Much of Swedish economic policy, driven by its idiosyncratic no lockdown strategy, is along the lines advocated by Chandrasekhar (2020), but I surmise that the SPHA, like the theories of the economic policy developed by the pioneers and applied in Sweden in the 1930s, has no place—or, if it does, only pro tempore—for exogenous factors.
Concluding Notes
“One .. problem involves the careless use of the ‘Necessary and Sufficient’ (N&S) conditions used as a technical expression in formal logic, which is a field of study dealing with abstract reasoning.” — Yoshihara and Yoshihara 2018, 53; italics added.
Complexity—however defined (but, algorithmically, in general), uncertainty (not simply risk), finite time, and the fallacy of composition dictate the nature of an effective response mechanism.
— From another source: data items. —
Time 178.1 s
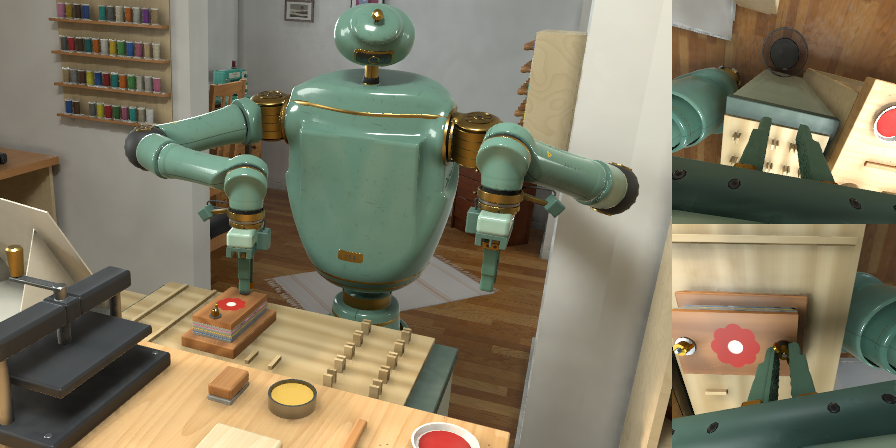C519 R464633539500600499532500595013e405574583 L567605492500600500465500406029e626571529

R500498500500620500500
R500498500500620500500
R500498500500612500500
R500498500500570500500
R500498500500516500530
The effective response is determined also by the kind of models used to evaluate performance— that is, whether they are continuous-time or maps of a discrete nature; and none of this is defined by ‘a technical expression in formal logic,’ especially when health-sector factors are important.
As Holmes, et.al., (2018, 180) wrote:
Trust is undermined when scientists make overblown promises about disease prevention.
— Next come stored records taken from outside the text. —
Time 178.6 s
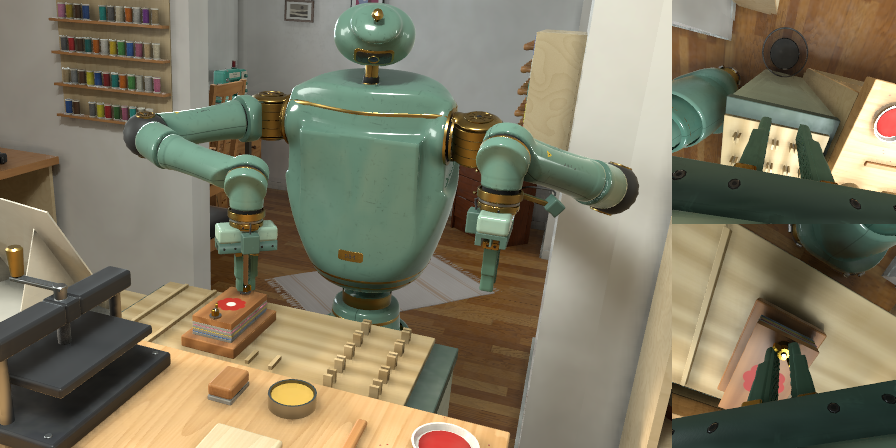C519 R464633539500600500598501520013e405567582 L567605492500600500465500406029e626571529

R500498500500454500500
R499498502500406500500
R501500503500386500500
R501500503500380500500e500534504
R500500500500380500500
‘Overblown promises’, an endemic disease (sic!) of pure economics, lies in ignoring in modelling exercises the ubiquity of (algorithmic) complexity, uncertainty, finite time, and the fallacy of composition. This is abundantly clear in the role assigned to climate effects in economic models—especially in growth economic, steady-state, equilibrium models. Much of this is reflected in the award of the Riksbankens (Nobel Memorial) Prize in economics—but, of course, with exceptions.
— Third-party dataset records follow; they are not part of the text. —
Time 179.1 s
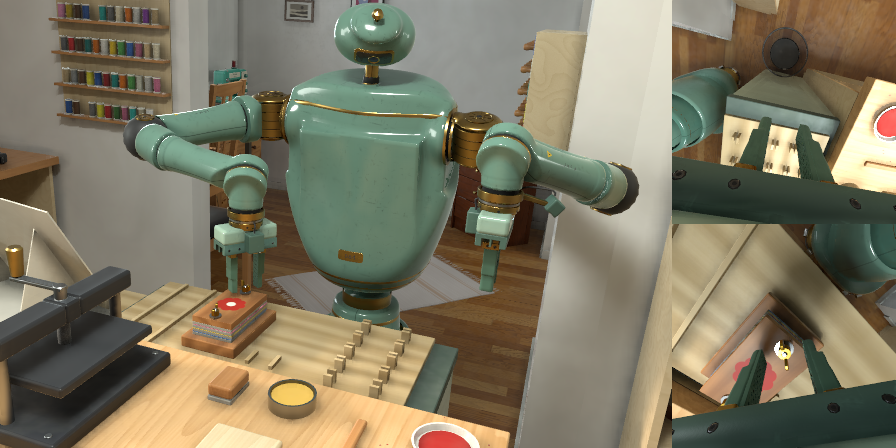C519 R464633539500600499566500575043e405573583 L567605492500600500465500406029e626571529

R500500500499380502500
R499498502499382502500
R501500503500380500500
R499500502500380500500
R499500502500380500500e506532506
I am convinced that the SPHA’s advice is based on a healthy dose of scepticism of the economist’s approach to modelling exercises—like their Swedish counterparts of the 1930s, who devised an anti-depression policy but based on the welfare of the nation.
The models the Swedish economists of the inter-war period developed were maps and they referred to uncertainty as ‘anticipations’, and they never failed to consider the complexity of systems subject to the fallacy of composition. That the models they used referred to algorithmic complexity of maps was made clear long after the event. In addition, the models were abstract but the reasoning was not.
A recent headline, in many of the newspapers of nations practicing lockdowns of one sort or another, was: “WHO lauds lockdown-ignoring Sweden as a ‘model’ for countries going forward.” Both Anders Tegnell and the Swedish prime minister, Stefan Löfven, responded to the statement by Dr. Mike Ryan, the emergencies expert at WHO, which led to the above headline; the former in public and the latter with a private letter. They were both grateful for the recognition granted them, via the extolling of the no lockdown policy.
I find it refreshing to see and know that Sweden is again bucking the trend.
This is a tentative attempt to understand the Swedish no lockdown policy as the effects of the dreadful virus are changing all the time. I have tried to model the Swedish strategy as a battle between Hercules (policy) and Hydra (the virus) of ancient Greek mythology, recast in terms of nonlinear dynamical systems subject to (recursion theoretic) incompleteness.
A draft version of this article benefitted from friendly criticism by Stefano Zambelli, Charlotte Bruun, Francesco Luna, Ragupathy Venkatachalam, and the editor of The India Forum. Alas, none of them are responsible for this final version.
(Editor's note: An earlier published version had wrong figures for deaths per million population for all the Nordic countries other than Sweden. The correct figures have now been inserted. The error is regretted.)